Dimensionally stable anodes (DSAs) are regarded to be optimized electrodes for electrochlorination owing to their excellent electrocatalytic activity for the chlorine evolution reaction (CER). However, in dilute chloride solutions, DSAs preferentially produce oxygen rather than chlorine because of their low overpotential for oxygen evolution reaction (OER). Considering the frequent use of electrochlorination in dilute conditions, the poor efficiency of DSAs severely limits their environmental and industrial applications. Therefore, the aim of this study is to improve the CER efficiency of IrO₂ in dilute chloride solutions with the addition of Fe₂O₃ as a co-catalyst which has a slow reaction rate of OER. In a dilute chloride solution of 1 mM NaCl, Ir_0.11Fe_0.25O_0.64 showed a far higher current efficiency for CER (28%) than that of IrO₂ (3%). Ir_0.11Fe_0.25O_0.64 also exhibited better current efficiency in NaCl solution of various concentrations (1 mM to 2 M) than that of IrO₂. This is attributed to the synergistic effect of Fe₂O₃ (slow OER rate) and IrO₂ (fast CER rate). Moreover, the long-term stability of Ir_0.11Fe_0.25O_0.64 was demonstrated with tap water electrolysis for 50 days. These results suggest that Ir_0.11Fe_0.25O_0.64 has great potential to expand the scope of application of the electrochlorination system, particularly in dilute solutions.

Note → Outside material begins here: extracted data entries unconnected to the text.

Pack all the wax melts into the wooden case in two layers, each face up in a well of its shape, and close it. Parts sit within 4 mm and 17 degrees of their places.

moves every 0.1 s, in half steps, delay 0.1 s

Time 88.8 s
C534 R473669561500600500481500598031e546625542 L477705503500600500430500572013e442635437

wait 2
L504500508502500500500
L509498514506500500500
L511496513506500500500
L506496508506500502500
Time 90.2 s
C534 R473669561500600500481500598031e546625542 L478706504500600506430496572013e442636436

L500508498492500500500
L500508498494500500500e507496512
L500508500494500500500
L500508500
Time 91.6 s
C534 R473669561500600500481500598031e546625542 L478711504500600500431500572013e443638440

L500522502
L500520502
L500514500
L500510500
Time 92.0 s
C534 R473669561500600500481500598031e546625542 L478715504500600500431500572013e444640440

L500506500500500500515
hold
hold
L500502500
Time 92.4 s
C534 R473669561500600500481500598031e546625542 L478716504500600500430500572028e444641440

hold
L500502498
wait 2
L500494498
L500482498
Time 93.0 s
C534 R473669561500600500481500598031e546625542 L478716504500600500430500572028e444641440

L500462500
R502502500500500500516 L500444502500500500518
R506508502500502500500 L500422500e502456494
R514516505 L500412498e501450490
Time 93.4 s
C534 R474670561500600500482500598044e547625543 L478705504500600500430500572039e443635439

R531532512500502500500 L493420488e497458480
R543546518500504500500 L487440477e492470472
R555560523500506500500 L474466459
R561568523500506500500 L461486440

尺寸稳定的阳极 (DSA) 被认为是用于电氯化的优化电极，因为它们对析氯反应 (CER) 具有出色的电催化活性。然而，在稀氯化物溶液中，DSA 优先产生氧而不是氯，因为它们的析氧反应 (OER) 过电位较低。考虑到在稀释条件下频繁使用电氯化，DSA 的低效率严重限制了它们的环境和工业应用。因此，本研究的目的是提高 IrO ₂在稀氯化物溶液中的 CER 效率，加入 Fe ₂ O ₃作为 OER 反应速率缓慢的助催化剂。在 1 mM NaCl、Ir 的稀氯化物溶液中_0.11 Fe _0.25 O _0.64的 CER 电流效率 (28%) 远高于 IrO ₂ (3%)。Ir _0.11 Fe _0.25 O _0.64在各种浓度（1 mM 至2 M）的NaCl 溶液中也表现出比IrO ₂更好的电流效率。这归因于 Fe ₂ O ₃（慢 OER 速率）和 IrO ₂（快 CER 速率）的协同效应。此外，用自来水电解 50 天证明了Ir _0.11 Fe _0.25 O _0.64的长期稳定性。这些结果表明 Ir _0.11Fe _0.25 O _0.64具有扩大电解氯化系统应用范围的巨大潜力，特别是在稀溶液中。